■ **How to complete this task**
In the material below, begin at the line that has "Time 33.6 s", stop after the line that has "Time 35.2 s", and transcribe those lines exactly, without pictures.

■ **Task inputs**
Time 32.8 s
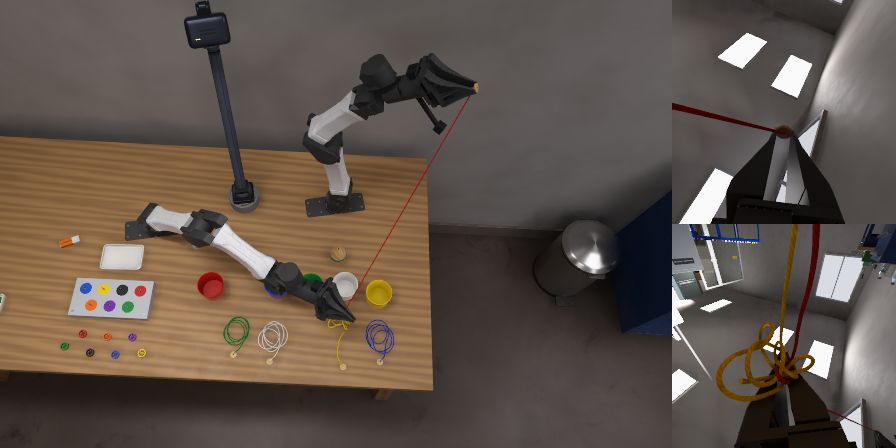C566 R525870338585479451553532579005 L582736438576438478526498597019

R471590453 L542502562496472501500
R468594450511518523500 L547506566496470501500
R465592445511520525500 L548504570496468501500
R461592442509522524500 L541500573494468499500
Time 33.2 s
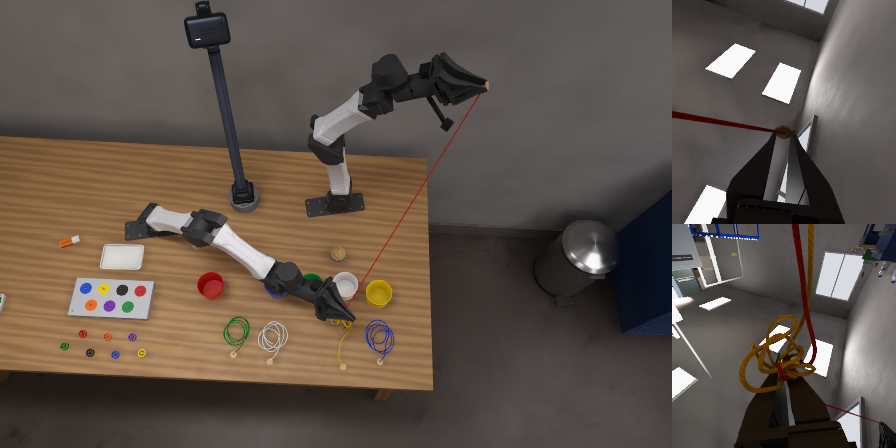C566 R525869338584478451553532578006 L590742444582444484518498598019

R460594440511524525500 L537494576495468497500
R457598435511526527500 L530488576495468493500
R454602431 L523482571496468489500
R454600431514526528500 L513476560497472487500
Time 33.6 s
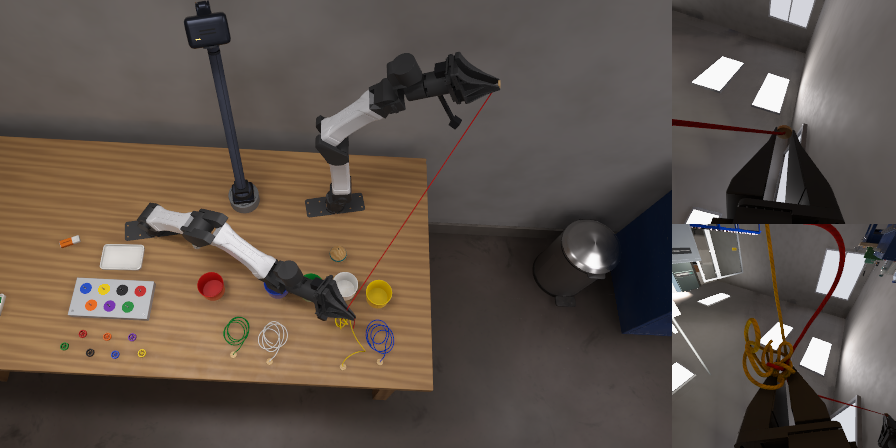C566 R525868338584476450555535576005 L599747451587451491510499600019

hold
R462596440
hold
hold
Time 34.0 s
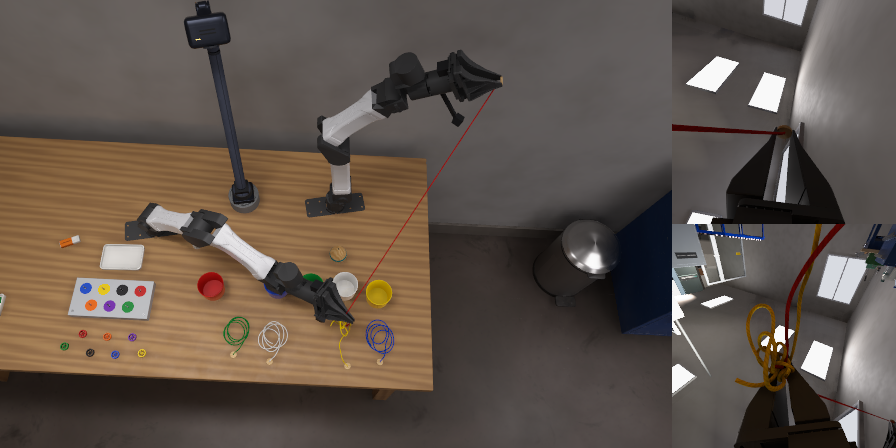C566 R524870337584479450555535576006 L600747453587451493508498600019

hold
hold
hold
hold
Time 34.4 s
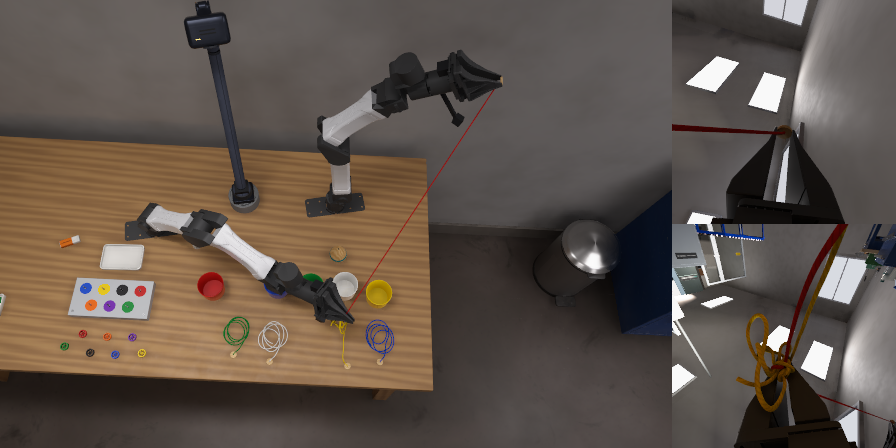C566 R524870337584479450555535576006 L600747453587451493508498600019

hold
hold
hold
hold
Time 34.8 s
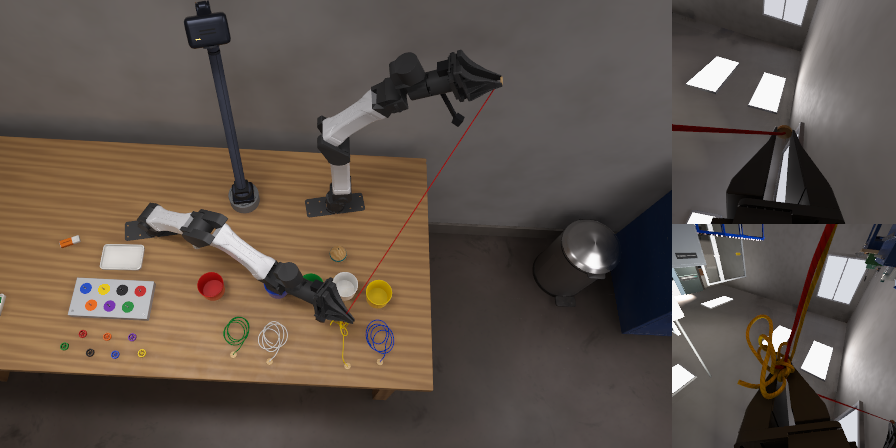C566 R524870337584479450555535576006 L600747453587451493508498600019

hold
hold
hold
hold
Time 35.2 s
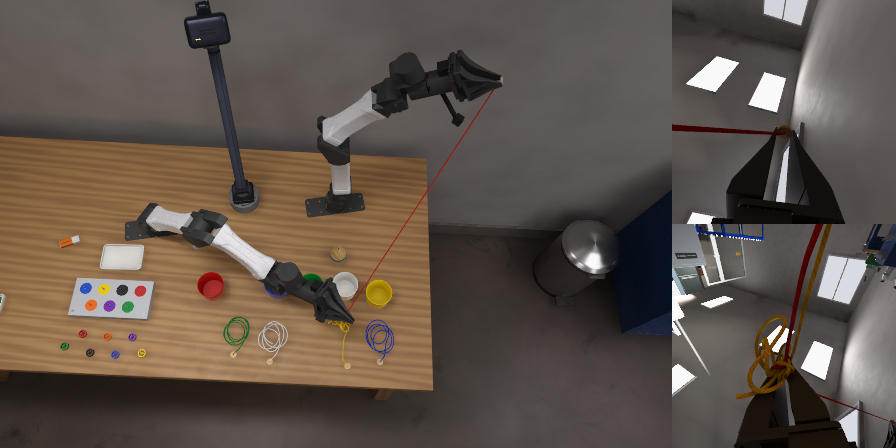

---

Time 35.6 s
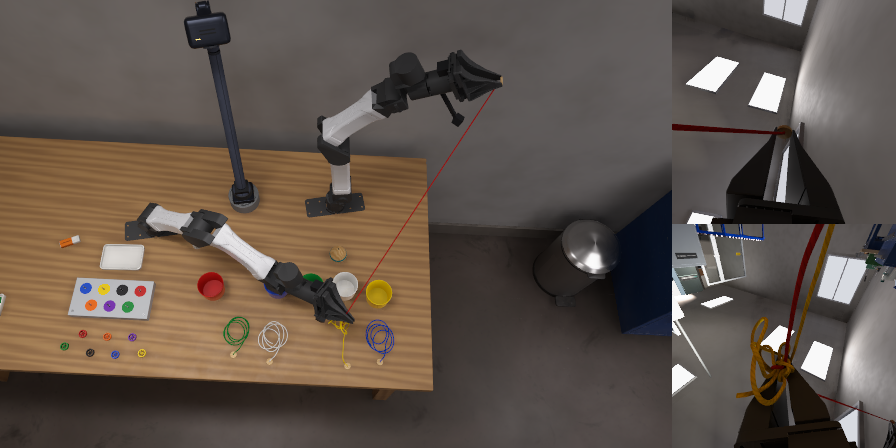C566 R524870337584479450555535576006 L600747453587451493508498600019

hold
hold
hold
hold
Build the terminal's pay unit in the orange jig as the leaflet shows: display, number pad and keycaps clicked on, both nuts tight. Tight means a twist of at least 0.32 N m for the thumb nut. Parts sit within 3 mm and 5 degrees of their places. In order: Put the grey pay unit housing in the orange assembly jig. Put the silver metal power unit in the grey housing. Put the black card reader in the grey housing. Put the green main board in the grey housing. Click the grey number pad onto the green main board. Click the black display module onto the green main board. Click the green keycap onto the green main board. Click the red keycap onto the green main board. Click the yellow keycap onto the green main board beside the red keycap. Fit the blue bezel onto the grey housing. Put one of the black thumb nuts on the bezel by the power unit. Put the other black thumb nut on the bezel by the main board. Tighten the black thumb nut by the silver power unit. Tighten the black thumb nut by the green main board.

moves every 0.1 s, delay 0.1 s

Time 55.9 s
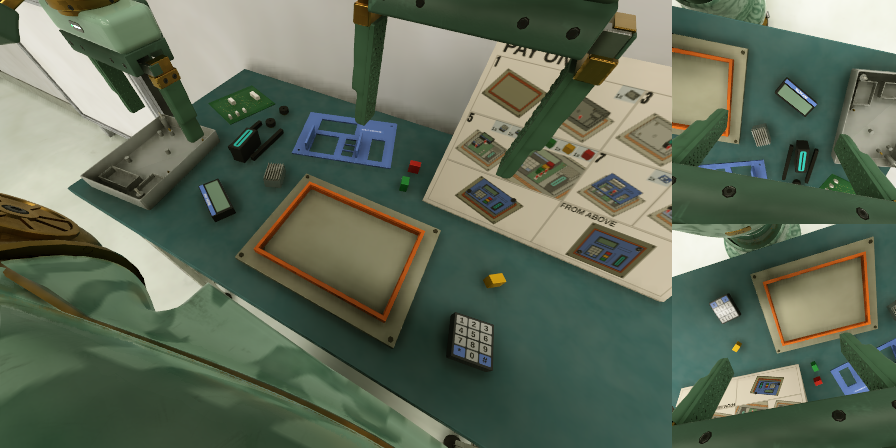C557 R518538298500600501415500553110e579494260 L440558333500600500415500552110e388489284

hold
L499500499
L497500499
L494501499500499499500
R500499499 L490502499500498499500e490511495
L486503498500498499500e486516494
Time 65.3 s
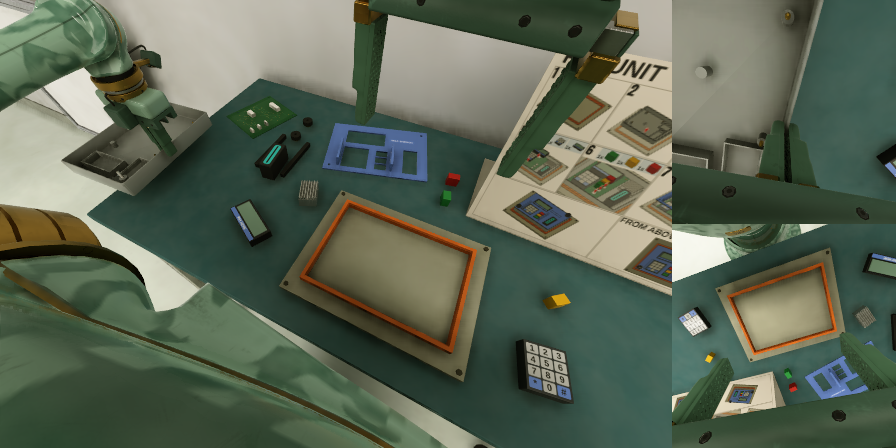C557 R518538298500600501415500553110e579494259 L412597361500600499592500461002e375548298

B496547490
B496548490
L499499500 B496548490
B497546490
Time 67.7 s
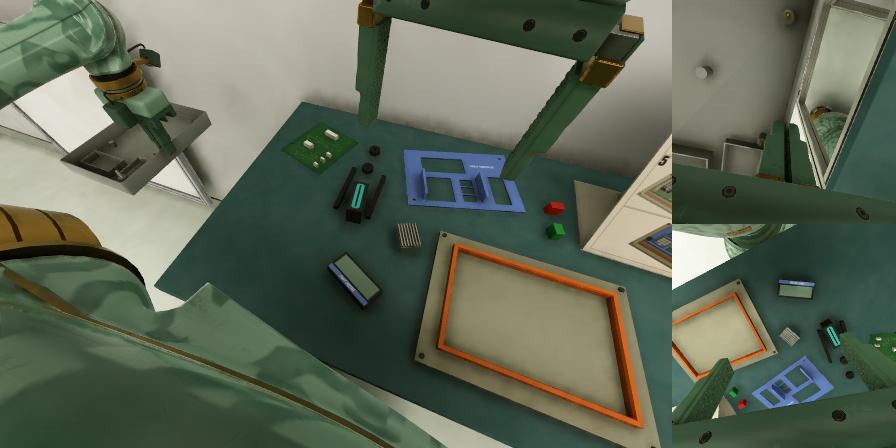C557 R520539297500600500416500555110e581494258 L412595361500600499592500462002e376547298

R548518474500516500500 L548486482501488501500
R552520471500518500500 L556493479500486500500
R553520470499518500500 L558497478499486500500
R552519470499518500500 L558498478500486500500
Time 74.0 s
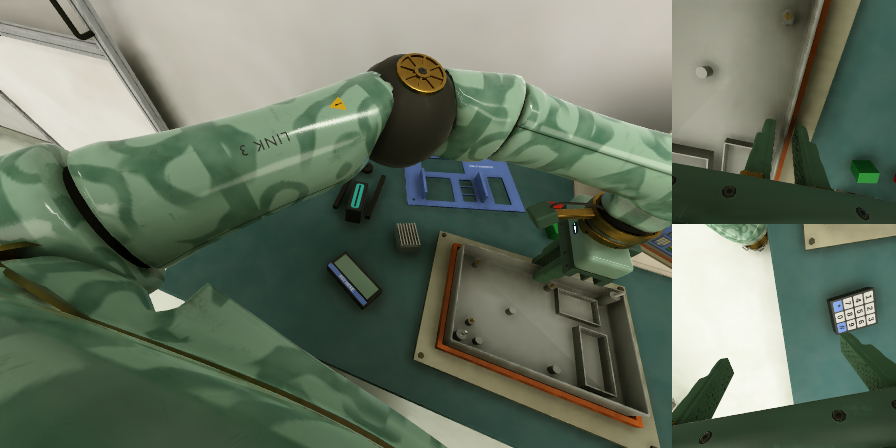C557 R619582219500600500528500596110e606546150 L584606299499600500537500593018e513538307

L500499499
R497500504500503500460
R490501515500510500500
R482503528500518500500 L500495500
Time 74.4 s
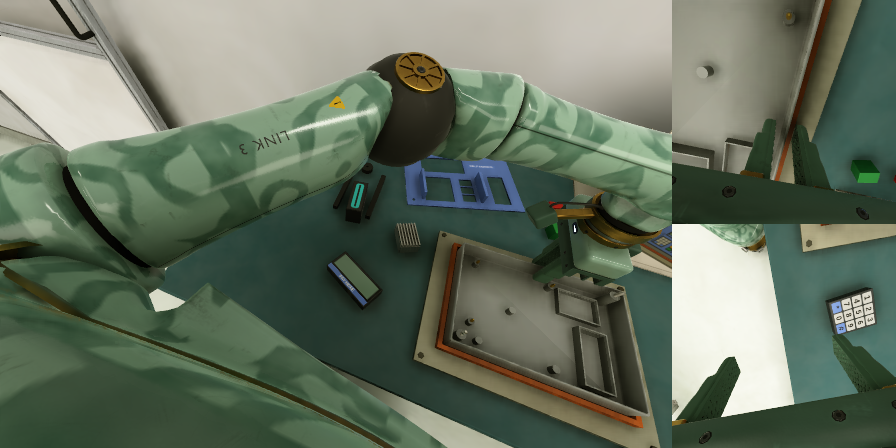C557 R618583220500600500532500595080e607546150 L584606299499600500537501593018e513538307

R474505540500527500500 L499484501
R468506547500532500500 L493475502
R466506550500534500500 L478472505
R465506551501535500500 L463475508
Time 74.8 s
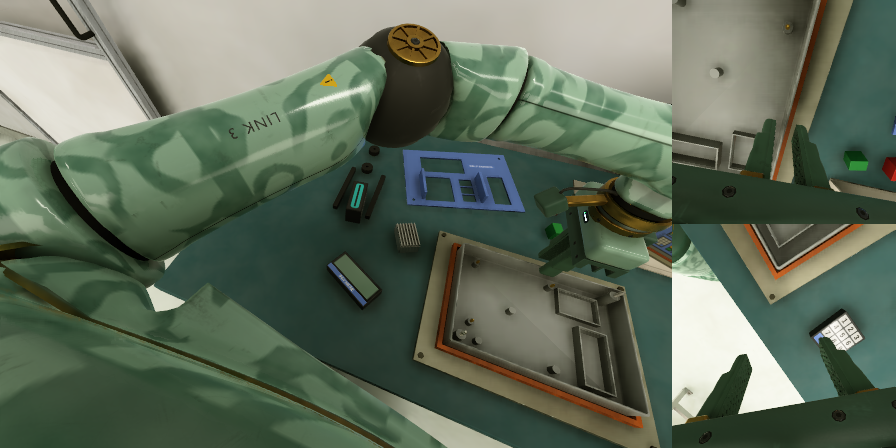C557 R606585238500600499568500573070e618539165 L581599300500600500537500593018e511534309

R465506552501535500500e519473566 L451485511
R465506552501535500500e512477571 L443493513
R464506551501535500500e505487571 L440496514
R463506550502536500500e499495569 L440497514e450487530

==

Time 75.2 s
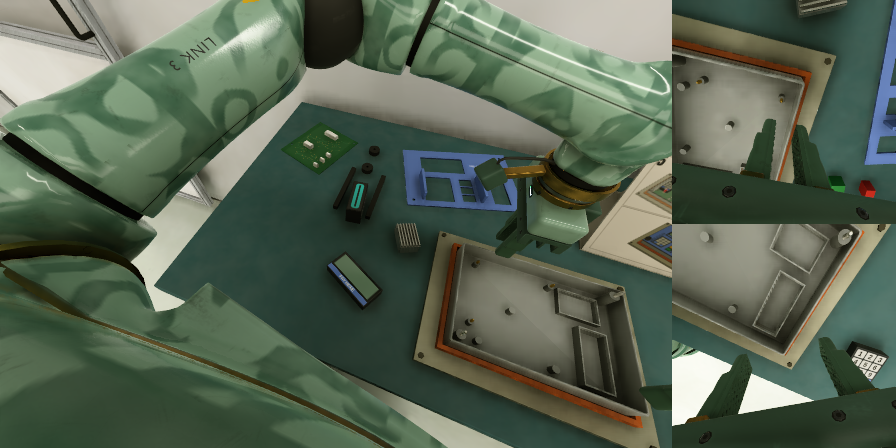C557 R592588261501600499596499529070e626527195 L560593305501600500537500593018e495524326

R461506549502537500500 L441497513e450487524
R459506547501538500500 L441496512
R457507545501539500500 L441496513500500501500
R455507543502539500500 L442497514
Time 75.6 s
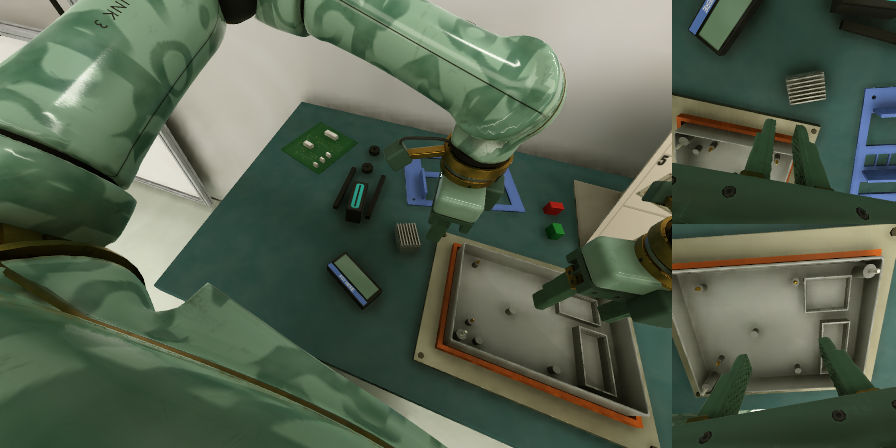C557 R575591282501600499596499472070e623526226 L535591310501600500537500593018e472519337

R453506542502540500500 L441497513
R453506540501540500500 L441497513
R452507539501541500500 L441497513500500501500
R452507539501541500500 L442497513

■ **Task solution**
Time 33.6 s
C566 R525868338584476450555535576005 L599747451587451491510499600019

hold
R462596440
hold
hold
Time 34.0 s
C566 R524870337584479450555535576006 L600747453587451493508498600019

hold
hold
hold
hold
Time 34.4 s
C566 R524870337584479450555535576006 L600747453587451493508498600019

hold
hold
hold
hold
Time 34.8 s
C566 R524870337584479450555535576006 L600747453587451493508498600019

hold
hold
hold
hold
Time 35.2 s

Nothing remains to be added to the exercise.